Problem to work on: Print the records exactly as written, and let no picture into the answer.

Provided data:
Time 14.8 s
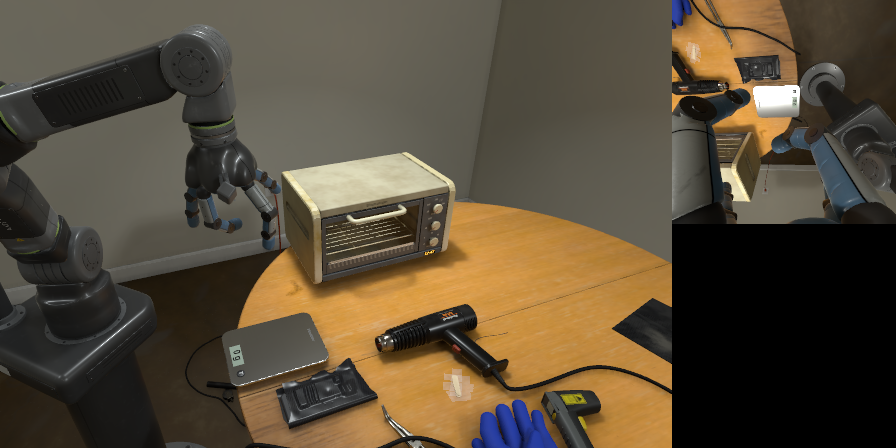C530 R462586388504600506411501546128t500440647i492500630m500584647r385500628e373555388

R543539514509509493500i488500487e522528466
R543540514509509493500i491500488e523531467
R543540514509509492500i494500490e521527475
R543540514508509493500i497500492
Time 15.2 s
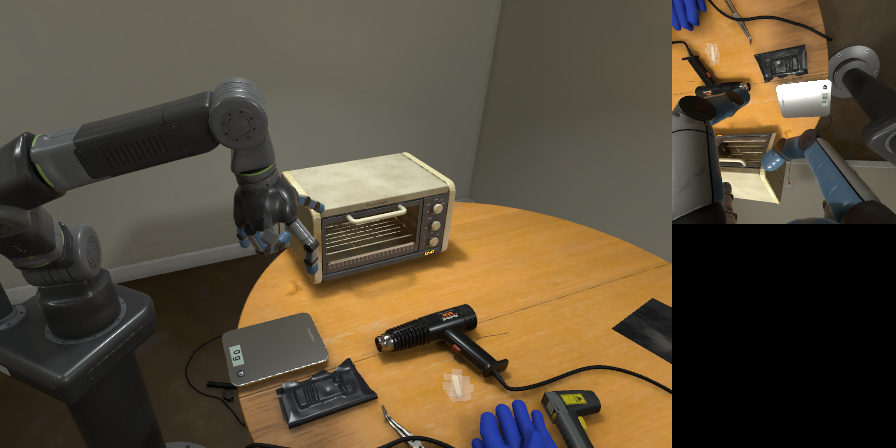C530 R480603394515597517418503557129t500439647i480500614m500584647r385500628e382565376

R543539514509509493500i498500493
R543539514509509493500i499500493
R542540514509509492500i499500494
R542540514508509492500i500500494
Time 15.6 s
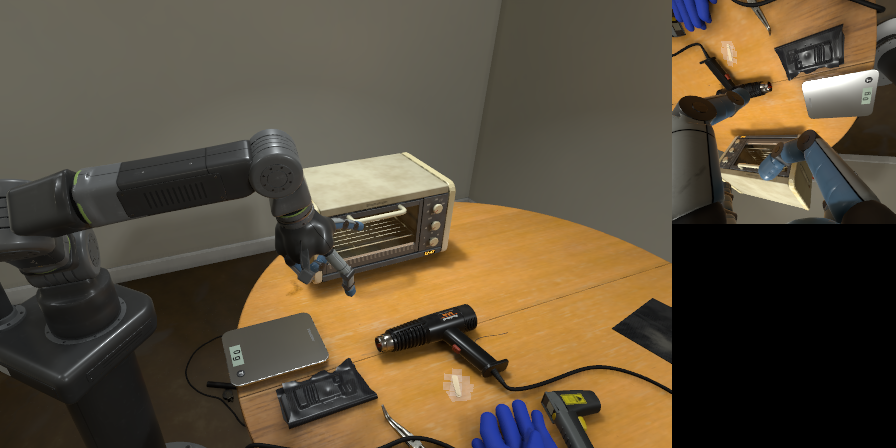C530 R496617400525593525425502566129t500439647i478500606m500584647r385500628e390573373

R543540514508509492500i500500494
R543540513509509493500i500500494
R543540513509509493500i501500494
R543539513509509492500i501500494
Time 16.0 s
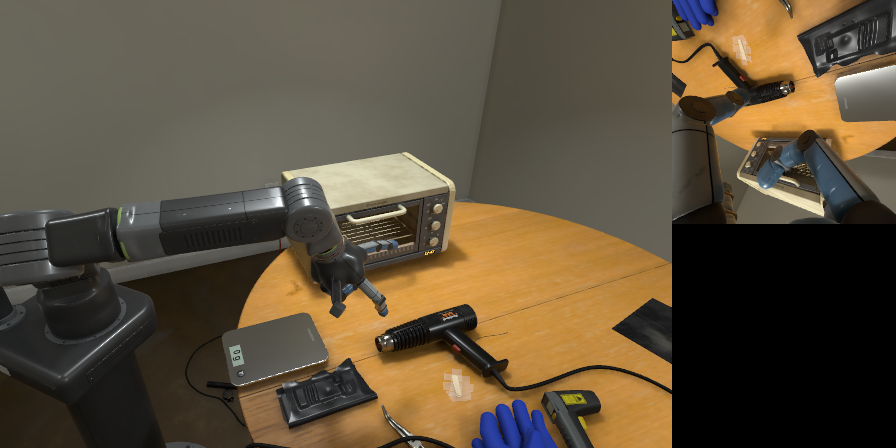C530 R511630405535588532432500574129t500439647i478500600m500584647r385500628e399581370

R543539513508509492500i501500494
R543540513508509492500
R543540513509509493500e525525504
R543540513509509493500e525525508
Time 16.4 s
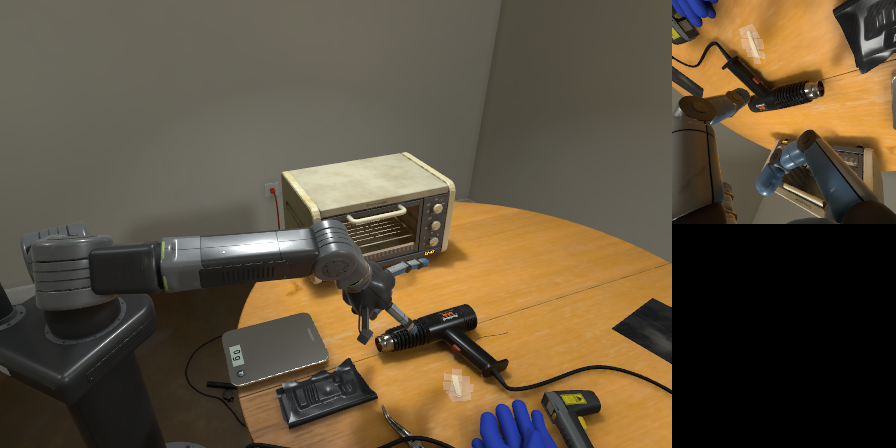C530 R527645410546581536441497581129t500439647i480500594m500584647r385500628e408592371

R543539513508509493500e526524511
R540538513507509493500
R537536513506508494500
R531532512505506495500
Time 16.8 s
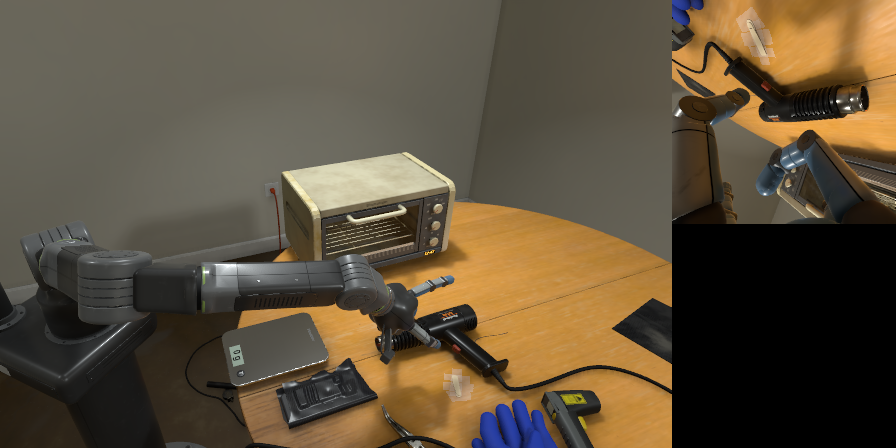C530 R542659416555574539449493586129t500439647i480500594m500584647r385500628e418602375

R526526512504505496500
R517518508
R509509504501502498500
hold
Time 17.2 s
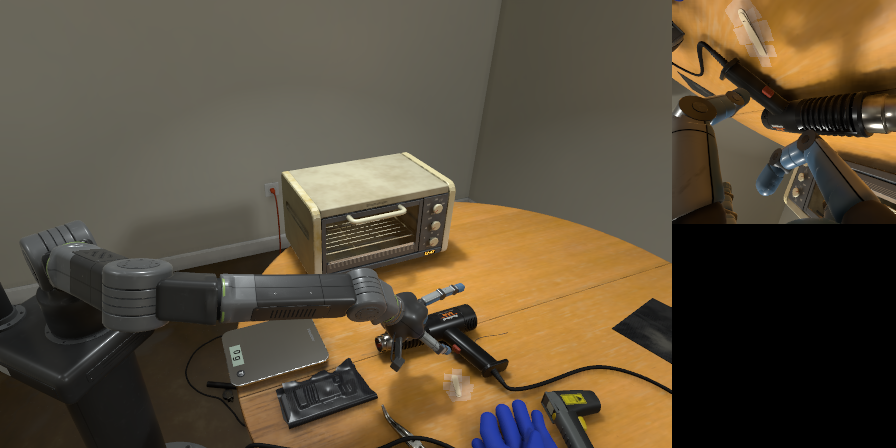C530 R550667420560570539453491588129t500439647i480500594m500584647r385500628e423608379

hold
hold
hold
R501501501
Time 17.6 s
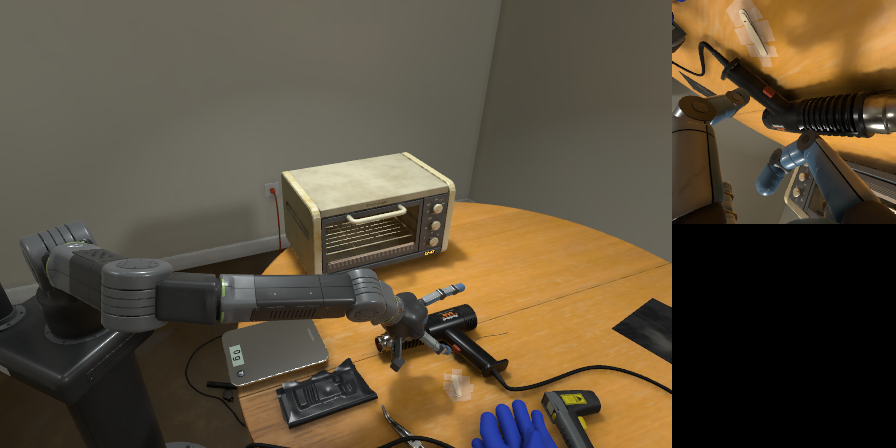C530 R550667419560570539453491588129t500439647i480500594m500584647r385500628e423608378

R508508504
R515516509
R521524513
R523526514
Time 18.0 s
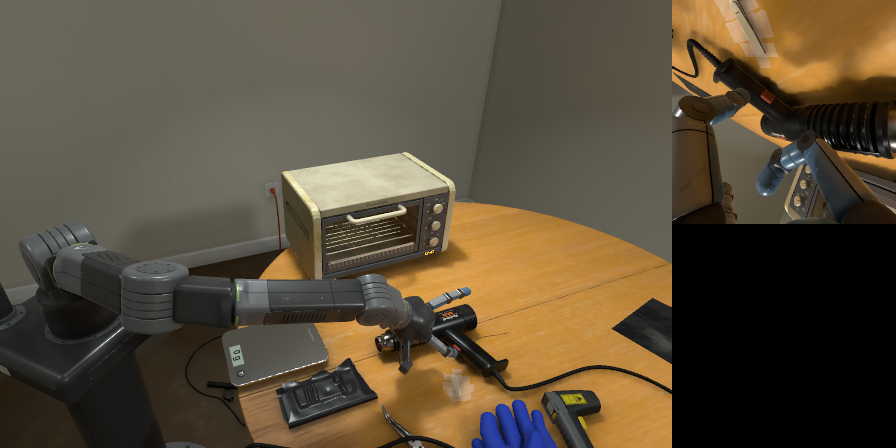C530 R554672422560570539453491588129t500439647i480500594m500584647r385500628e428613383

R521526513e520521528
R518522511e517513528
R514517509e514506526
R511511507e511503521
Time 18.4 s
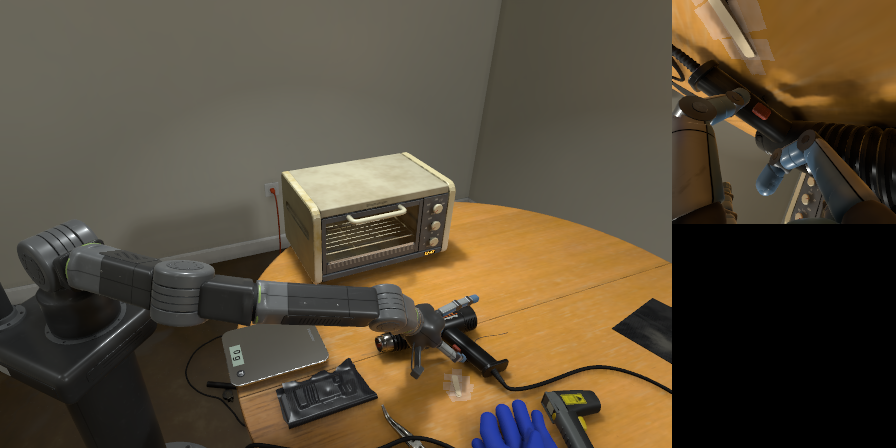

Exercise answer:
Time 14.8 s
C530 R462586388504600506411501546128t500440647i492500630m500584647r385500628e373555388

R543539514509509493500i488500487e522528466
R543540514509509493500i491500488e523531467
R543540514509509492500i494500490e521527475
R543540514508509493500i497500492
Time 15.2 s
C530 R480603394515597517418503557129t500439647i480500614m500584647r385500628e382565376

R543539514509509493500i498500493
R543539514509509493500i499500493
R542540514509509492500i499500494
R542540514508509492500i500500494
Time 15.6 s
C530 R496617400525593525425502566129t500439647i478500606m500584647r385500628e390573373

R543540514508509492500i500500494
R543540513509509493500i500500494
R543540513509509493500i501500494
R543539513509509492500i501500494
Time 16.0 s
C530 R511630405535588532432500574129t500439647i478500600m500584647r385500628e399581370

R543539513508509492500i501500494
R543540513508509492500
R543540513509509493500e525525504
R543540513509509493500e525525508
Time 16.4 s
C530 R527645410546581536441497581129t500439647i480500594m500584647r385500628e408592371

R543539513508509493500e526524511
R540538513507509493500
R537536513506508494500
R531532512505506495500
Time 16.8 s
C530 R542659416555574539449493586129t500439647i480500594m500584647r385500628e418602375

R526526512504505496500
R517518508
R509509504501502498500
hold
Time 17.2 s
C530 R550667420560570539453491588129t500439647i480500594m500584647r385500628e423608379

hold
hold
hold
R501501501
Time 17.6 s
C530 R550667419560570539453491588129t500439647i480500594m500584647r385500628e423608378

R508508504
R515516509
R521524513
R523526514
Time 18.0 s
C530 R554672422560570539453491588129t500439647i480500594m500584647r385500628e428613383

R521526513e520521528
R518522511e517513528
R514517509e514506526
R511511507e511503521
Time 18.4 s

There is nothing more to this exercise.